The songs for the latter two shows, as well as those for another Merman film vehicle, There’s No Business Like Show Business (1954), were by the great and long-lived Irving Berlin, who always contributed a show-stopping duet for his stars, like “Anything You Can Do” in Annie Get Your Gun (as well as “An Old-Fashioned Wedding” for its 1966 revival), or “You’re Just in Love” in Call Me Madam. Clearly, although Merman was notorious for upstaging her fellow actors, she was dynamite as a duettist. Merman first appeared on television in 1953 in The Ford 50th Anniversary Show, singing a duet with her friend and rival Mary Martin. Many years later Merman and Martin starred together in a one-night-only concert in New York, Ethel Merman and Mary Martin, Together on Broadway.
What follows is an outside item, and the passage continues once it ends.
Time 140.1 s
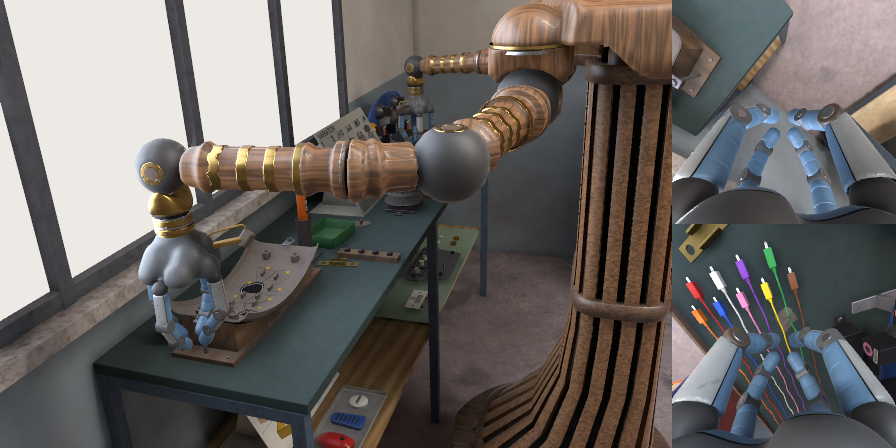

Merman’s 1960 performance as Mama Rose in Gypsy (“Everything’s Coming Up Roses”), both on Broadway in 1960 and on a subsequent national tour, is rated by some as her greatest triumph, but she lost the Tony® that year to Martin, who was playing Maria in The Sound of Music. In the ’60s she returned to nightclub performing, playing Las Vegas in 1962, had two small roles in films, appeared many times on television, led the revival of Annie Get Your Gun, and toured in Call Me Madam. In 1976 she appeared in Won Ton Ton, the Dog Who Saved Hollywood and in 1980, Airplane! – both of these were small parody roles.

Merman married William Jacob Smith, a theatrical agent, in 1940, but the marriage lasted hardly a year. Newspaperman Robert Levitt was her second husband, and the father of her two children, Ethel (1942) and Robert, Jr. (1945). She and Levitt were divorced in 1952, whereupon she married Continental Airlines president Robert F. Six. This marriage lasted nearly eight years; her fourth and last, to actor Ernest Borgnine in 1964, lasted only thirty-eight days.

In 1970 as the eighth and last Dolly Levi in Hello, Dolly!, a show that had been written with her in mind, Merman said farewell to Broadway: “Broadway has been very good to me. But then, I’ve been very good to Broadway.” She was honored in 1972 with a Special Tony® Award. She continued to make television appearances, released the infamous and unexpectedly popular Ethel Merman Disco Album in 1979, and sang at Carnegie Hall in 1982. She died in 1984 of a brain tumor.